Green Revolution redux

In the 1960s, Norman Borlaug, an American biologist, helped spark a period of transformative agricultural innovation known as the Green Revolution by selectively breeding a grain-packed, dwarf variety of wheat. (He would win a Nobel Peace Prize for this work.) In Asia, the Philippines-based International Rice Research Institute (IRRI) had similar success with rice. By the 1990s, the yields of wheat and rice had doubled worldwide, staving off bouts of recurring famine. The Green Revolution was so successful that dire predictions of worse famine to come—fueled by alarming population growth—no longer seemed likely.

But the Green Revolution had its limits—only so much yield could be coaxed from plants using conventional breeding techniques. Breeding gene pools are limited by sexual compatibility, and it’s also difficult to control which traits will be passed on. Plus, crossbreeding new varieties to produce desirable traits can take decades. A 1982 MIT Technology Review feature described efforts to overcome such conventional plant-breeding constraints by recombining genes from different species but they were still time-consuming, costly, and unpredictable.

Even today, with more precise gene-editing technologies like CRISPR, the lab-to-seed product life cycle can take 10 to 15 years, according to Keith Slotkin, a biological sciences professor at the University of Missouri and principal investigator at the Donald Danforth Plant Science Center.

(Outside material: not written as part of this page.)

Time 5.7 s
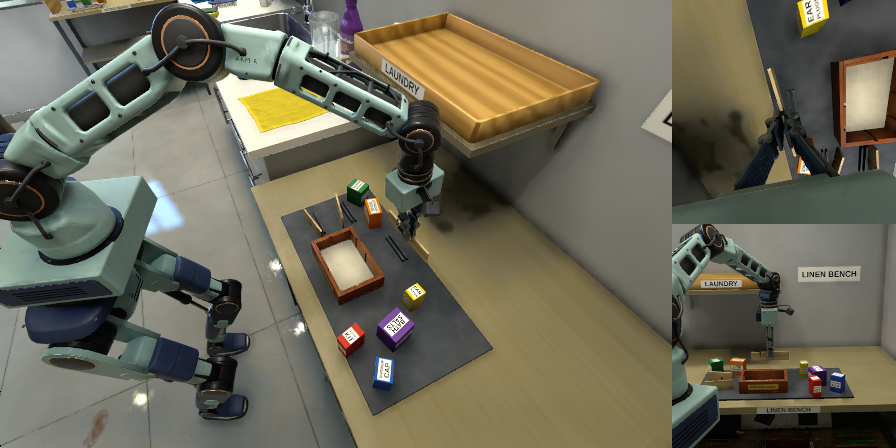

To shave time, Slotkin’s lab recently developed a more efficient genome-editing technique, transposase-assisted target-site integration, or TATSI. When coupled with CRISPR, TATSI enables scientists to insert a piece of DNA into a plant’s genome more precisely. Instead of having it randomly inserted, which can require growing and testing many iterations of a plant to determine the right location, “we can predetermine exactly where in the genome we want it inserted,” Slotkin explains. Such precision could save years on the time it takes for new plant varieties to make it from the lab to federally approved seed products.

Beyond reducing time to market, modern plant engineering efforts have shifted from yield per plant—a hallmark of the Green Revolution—to yield per acre. Slotkin cites corn: “By removing what’s called shade avoidance and increasing the leaf angle, you can seed at a denser rate.” Today, nearly 95% of all corn and soybeans grown in the US are genetically engineered to improve yield per acre, chiefly through herbicide- and insect-tolerant traits.

Plant scientists have also fortified staple crops with essential nutrients. Golden rice, for example, uses corn genes to produce beta-carotene, the precursor to vitamin A. Purple tomatoes have been genetically modified with snapdragon DNA to contain high levels of anthocyanins, the antioxidants found in blueberries and blackberries. Some plant engineers favor designer species, like non-browning Arctic apples and sweet Pinkglow pineapples. 

Despite such advances, a 2020 poll by the Pew Research Center found that only 27% of Americans trust genetically engineered crops, even though a comprehensive 2016 report from the National Academies of Science found no evidence that genetically engineered food is less safe than conventional. But as climate change ratchets up its toll on agricultural yield and the global population continues to grow, genetically engineered crops with climate-friendly features—such as the ability to thrive in droughts or floods, generate their own fertilizer, and optimize land use—will likely become less the exception than the norm.